Monday, December 10, 2018
More Life In North Florida
This is what the frost-killed bananas looked like this morning against the gray, gloomy sky. The bananas aren't really dead. I'll cut them back and they shall spring forth again in the spring. I've never gotten a banana from them but I do love the plants and the way they look and the way their leaves turn and sway in the wind.
The sky has looked like snow all day long although I am sure we aren't getting any. It just has that heavy gray look to it that I remember from Denver the two miserable winters I spent there. I was not meant to live where it gets so cold and mountains do not call to me. I don't mind admiring them from a distance but when it comes to climbing them, rock climbing on them, or skiing down them- well, no thank-you.
Y'all have fun with that.
I'm waiting for Mr. Moon to get home from Tennessee.
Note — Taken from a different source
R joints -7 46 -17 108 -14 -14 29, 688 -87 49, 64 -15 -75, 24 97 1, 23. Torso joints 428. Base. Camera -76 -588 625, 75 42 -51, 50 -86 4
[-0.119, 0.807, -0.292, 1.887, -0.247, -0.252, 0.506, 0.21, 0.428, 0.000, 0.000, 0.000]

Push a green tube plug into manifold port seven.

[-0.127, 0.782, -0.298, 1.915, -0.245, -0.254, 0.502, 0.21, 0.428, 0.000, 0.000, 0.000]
He flew up but he's driving back which is a work-related story. I think he's had just the very best time. He told me last night that he and his friend have laughed and laughed. That alone would make a trip worthwhile, I think. I hope he isn't too sad to come back to Florida and his wife and home. Maggie asked me yesterday if Boppy was coming back to "me Mer's house."
I assured her that he was. She was glad to hear that.
I have some chicken soup simmering on the stove and a Meyer's lemon pie cooling in the refrigerator. I use the same recipe I use for a Key Lime pie but with the lemon juice instead of lime and it is delicious. I also have whipped cream in a bowl to go on top of it and that, I am sure, will make my husband happy. Jessie and Vergil have a lemon tree in their backyard and it is always overabundant which is a delicious problem to have.
Speaking of Jessie, I met her and the boys at Costco today. What in the world would we do if there were no Costco? We companionably pushed the cart together through the aisles, all of us feeling the incredibly soft fleece jackets which we did not buy, examining the crabs closely. Examining the crabs is something that August and I MUST do in Costco. With our fingertips we trace the sharp bumps of the animals under under their protective plastic and talk about what sort of crabs they are.
It never gets old. Don't ask me why. It's part of our ritual.
Jessie decided that having lunch out today was probably not the best idea. August was in a bit of a mood and when she went to put Levon in his car seat he wailed in rebellion. But I wasn't ready to come home and I had stopped at the post office on my way in and had a brand new Esquire magazine with Bruce Springsteen on the cover and so Bruce and I had lunch together at a local Mediterranean place. I was vastly disappointed in my falafel gyro and dolmades (how can dolmades be disappointing?) but there were very few people there and I did enjoy just sitting and reading, eating what I could of the meal and taking my time with all of it. The article didn't tell me anything I hadn't learned from his tome of a memoir that I read a few years ago. Mostly it's about how a parent can fuck you up good and then you can go on to still love them hugely.
Poor Bruce. He's had his horrible struggles with depression and what he calls "agitated depression" but which sounds like terrible anxiety to me.
Well, god knows it hasn't prevented him from being who he is which is most definitely The Boss. On November 15, Netflix is going to start streaming a special of his Broadway show which will be ending on that day. On Broadway. And you know damn well I'll watch it.
Speaking of fathers, I dreamed of my own father last night. The biological one, that is. I'm not sure I've ever dreamed of him before. At least not since I've become an adult. In my dream he was telling me that he was going to be having another child and I got so mad at him. I told him that he'd done nothing whatsoever to help support or raise my brother and me and how dare he just go around fathering children that he was just going to abandon?
This makes me wonder if now I'm going to have to start unpacking my feelings about him which honestly, I've always felt like I'd already done.
It never really ends, does it?
And now Mr. Moon is home, jittered up with coffee and being on the road for ten hours. I hope he can get unstrung before bedtime. He does seem to be pretty happy though, so that's good. And it's good to have him home again.
Ringo and his jungle hens showed up this morning, fine and fit but they've chosen to spend the night outside again tonight. I wish they wouldn't do that but as I said yesterday, there's not a thing I can do about it.
I'm not even the boss of my chickens.
Or my dreams.
Let's all have sweet ones tonight, okay?